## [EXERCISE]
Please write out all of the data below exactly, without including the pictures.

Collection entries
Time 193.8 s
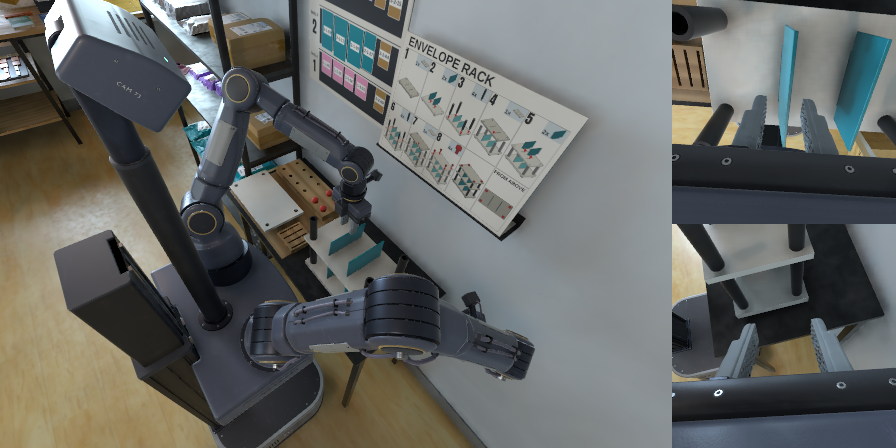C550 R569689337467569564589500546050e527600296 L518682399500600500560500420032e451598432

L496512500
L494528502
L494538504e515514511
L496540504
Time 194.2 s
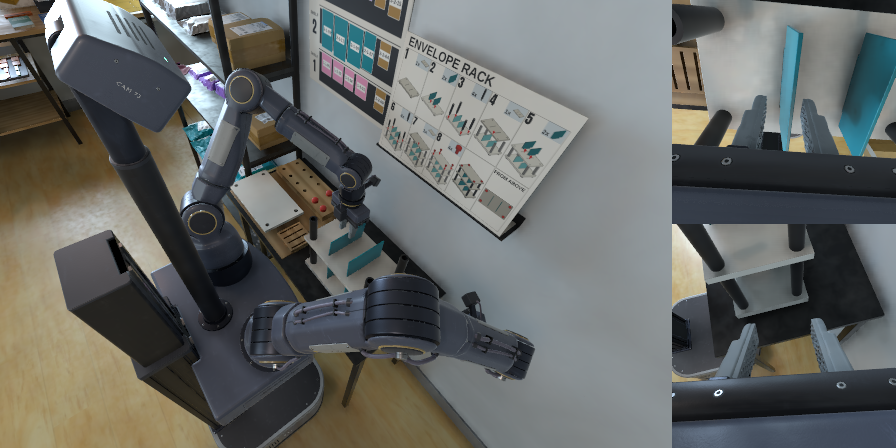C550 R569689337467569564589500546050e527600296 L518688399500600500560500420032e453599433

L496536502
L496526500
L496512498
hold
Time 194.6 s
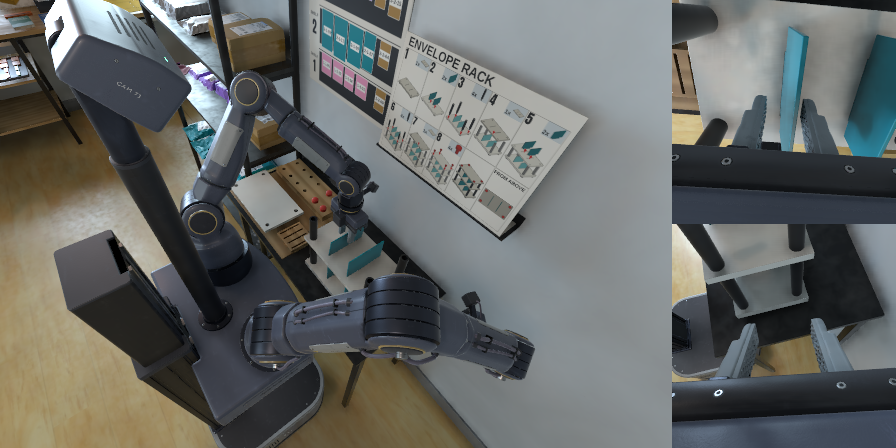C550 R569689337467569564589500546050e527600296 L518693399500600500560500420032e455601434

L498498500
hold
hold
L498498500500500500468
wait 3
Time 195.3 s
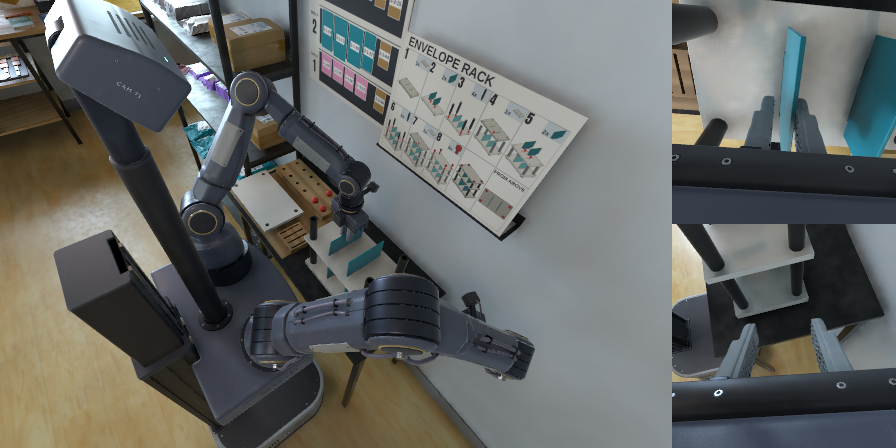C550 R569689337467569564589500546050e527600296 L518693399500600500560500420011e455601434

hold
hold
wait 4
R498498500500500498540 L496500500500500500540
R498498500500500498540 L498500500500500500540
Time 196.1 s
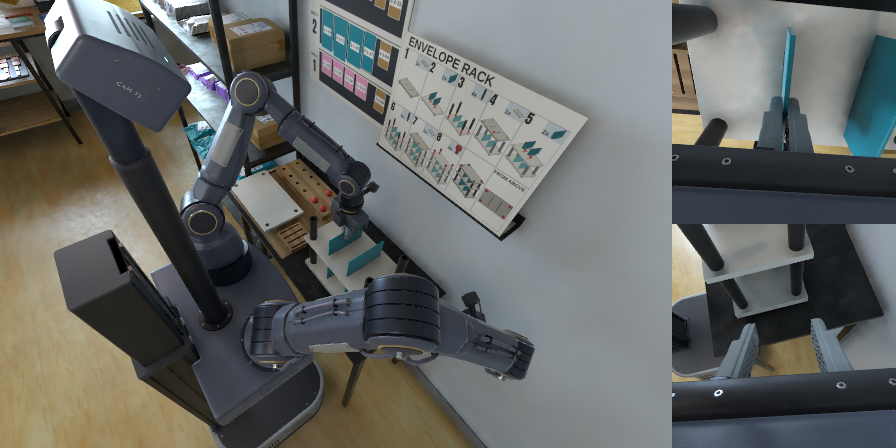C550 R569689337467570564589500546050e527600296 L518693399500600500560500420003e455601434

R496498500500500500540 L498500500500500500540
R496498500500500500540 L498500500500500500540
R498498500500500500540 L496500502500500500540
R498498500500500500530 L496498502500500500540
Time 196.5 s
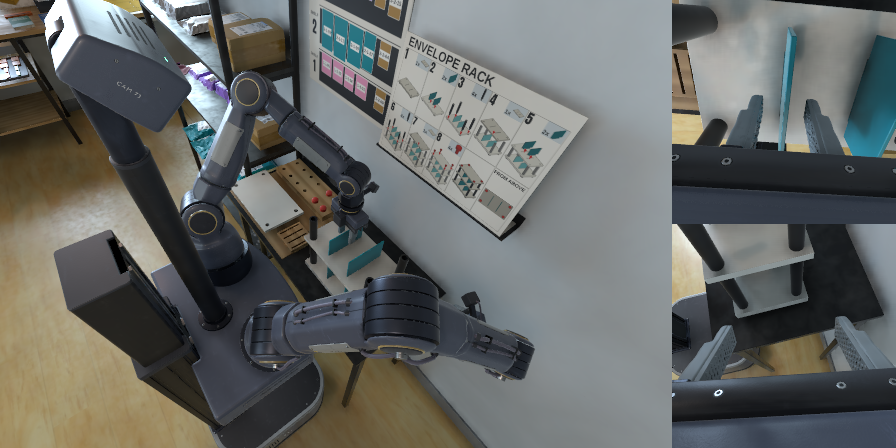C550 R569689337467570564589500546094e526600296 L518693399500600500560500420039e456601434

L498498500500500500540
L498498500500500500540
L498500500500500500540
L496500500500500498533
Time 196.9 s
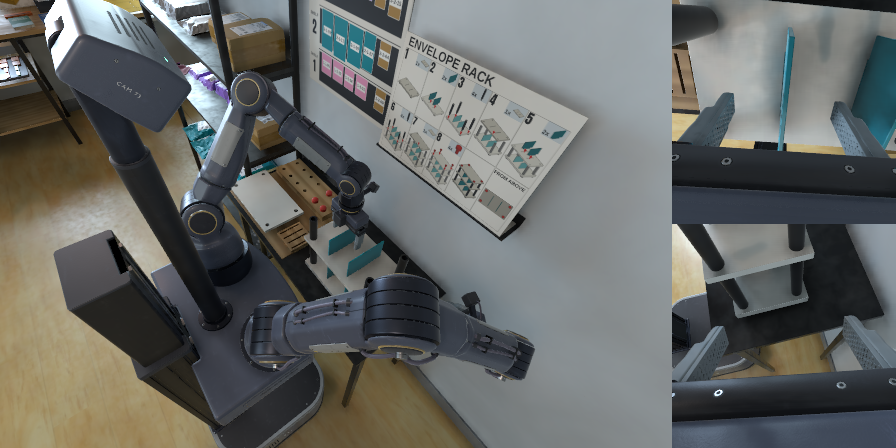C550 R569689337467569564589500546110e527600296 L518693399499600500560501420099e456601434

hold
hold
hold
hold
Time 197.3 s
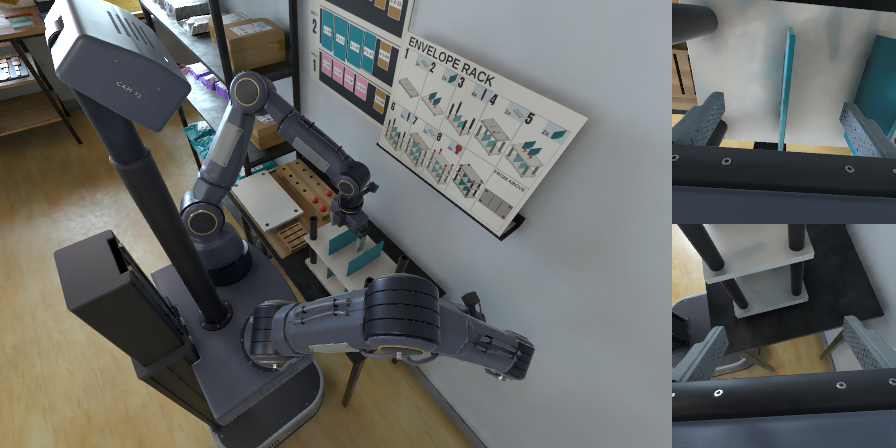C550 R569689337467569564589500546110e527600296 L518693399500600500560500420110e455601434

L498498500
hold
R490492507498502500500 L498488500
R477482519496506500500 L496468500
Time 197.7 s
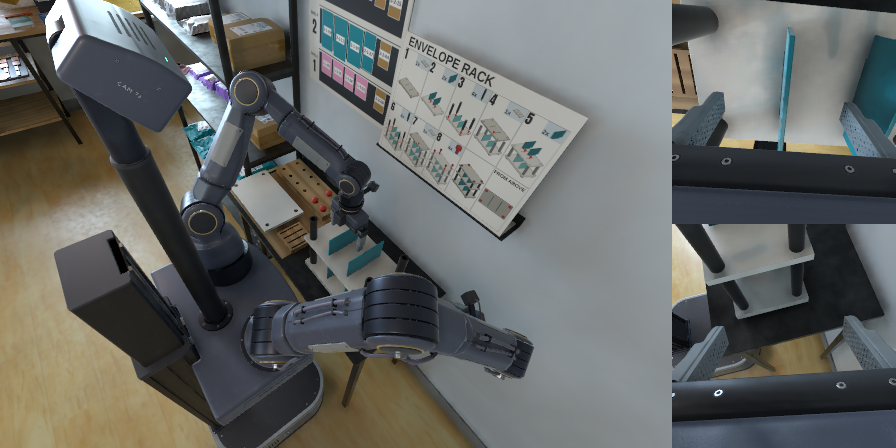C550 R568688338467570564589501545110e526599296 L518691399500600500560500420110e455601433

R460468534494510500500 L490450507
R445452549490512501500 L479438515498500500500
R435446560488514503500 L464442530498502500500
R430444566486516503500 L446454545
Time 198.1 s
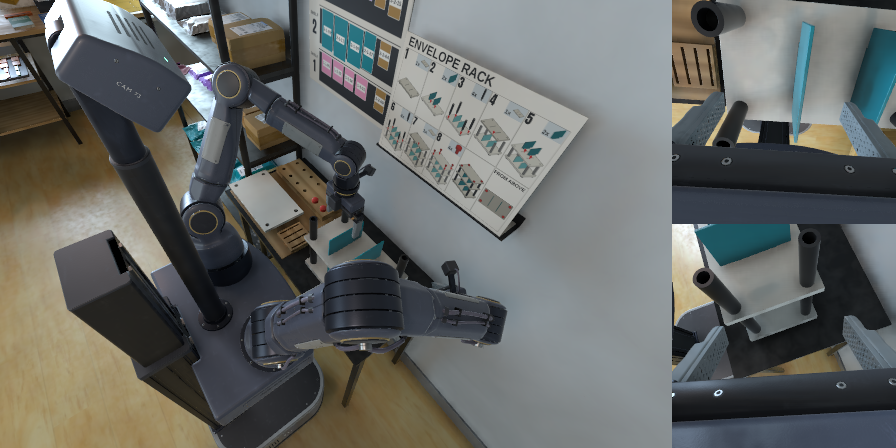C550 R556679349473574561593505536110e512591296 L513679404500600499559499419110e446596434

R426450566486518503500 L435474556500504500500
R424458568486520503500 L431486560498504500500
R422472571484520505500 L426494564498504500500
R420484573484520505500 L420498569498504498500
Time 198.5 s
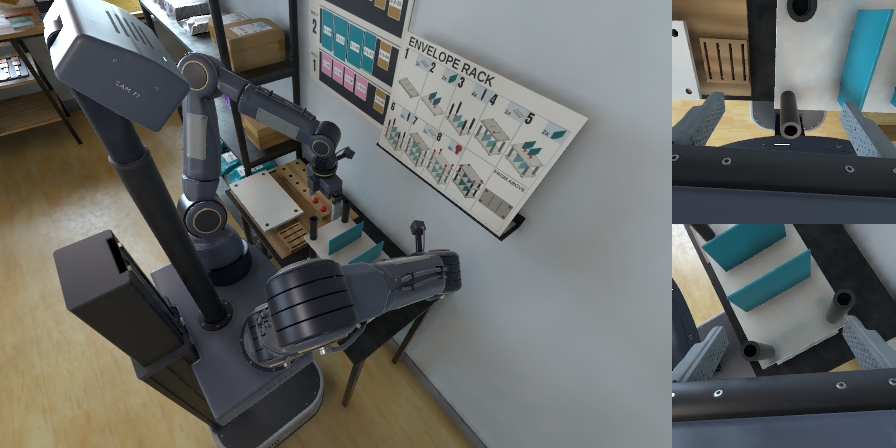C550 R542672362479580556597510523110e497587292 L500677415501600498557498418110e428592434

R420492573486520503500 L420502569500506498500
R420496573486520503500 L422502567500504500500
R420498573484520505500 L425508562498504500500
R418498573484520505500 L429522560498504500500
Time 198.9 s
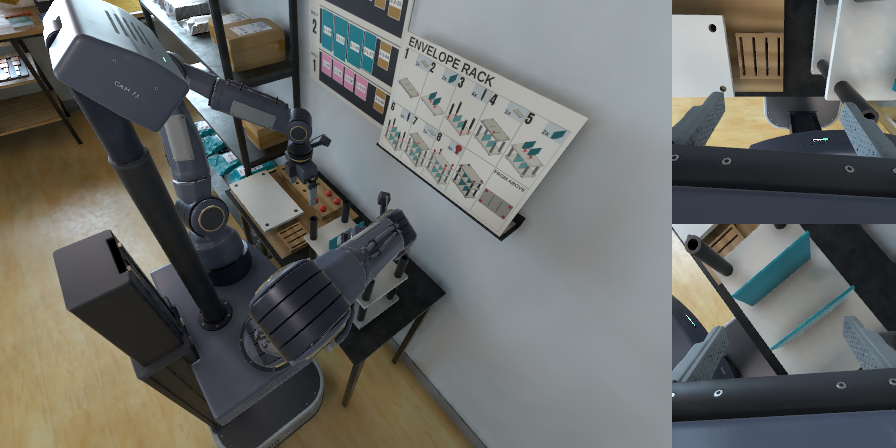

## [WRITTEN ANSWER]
Time 193.8 s
C550 R569689337467569564589500546050e527600296 L518682399500600500560500420032e451598432

L496512500
L494528502
L494538504e515514511
L496540504
Time 194.2 s
C550 R569689337467569564589500546050e527600296 L518688399500600500560500420032e453599433

L496536502
L496526500
L496512498
hold
Time 194.6 s
C550 R569689337467569564589500546050e527600296 L518693399500600500560500420032e455601434

L498498500
hold
hold
L498498500500500500468
wait 3
Time 195.3 s
C550 R569689337467569564589500546050e527600296 L518693399500600500560500420011e455601434

hold
hold
wait 4
R498498500500500498540 L496500500500500500540
R498498500500500498540 L498500500500500500540
Time 196.1 s
C550 R569689337467570564589500546050e527600296 L518693399500600500560500420003e455601434

R496498500500500500540 L498500500500500500540
R496498500500500500540 L498500500500500500540
R498498500500500500540 L496500502500500500540
R498498500500500500530 L496498502500500500540
Time 196.5 s
C550 R569689337467570564589500546094e526600296 L518693399500600500560500420039e456601434

L498498500500500500540
L498498500500500500540
L498500500500500500540
L496500500500500498533
Time 196.9 s
C550 R569689337467569564589500546110e527600296 L518693399499600500560501420099e456601434

hold
hold
hold
hold
Time 197.3 s
C550 R569689337467569564589500546110e527600296 L518693399500600500560500420110e455601434

L498498500
hold
R490492507498502500500 L498488500
R477482519496506500500 L496468500
Time 197.7 s
C550 R568688338467570564589501545110e526599296 L518691399500600500560500420110e455601433

R460468534494510500500 L490450507
R445452549490512501500 L479438515498500500500
R435446560488514503500 L464442530498502500500
R430444566486516503500 L446454545
Time 198.1 s
C550 R556679349473574561593505536110e512591296 L513679404500600499559499419110e446596434

R426450566486518503500 L435474556500504500500
R424458568486520503500 L431486560498504500500
R422472571484520505500 L426494564498504500500
R420484573484520505500 L420498569498504498500
Time 198.5 s
C550 R542672362479580556597510523110e497587292 L500677415501600498557498418110e428592434

R420492573486520503500 L420502569500506498500
R420496573486520503500 L422502567500504500500
R420498573484520505500 L425508562498504500500
R418498573484520505500 L429522560498504500500
Time 198.9 s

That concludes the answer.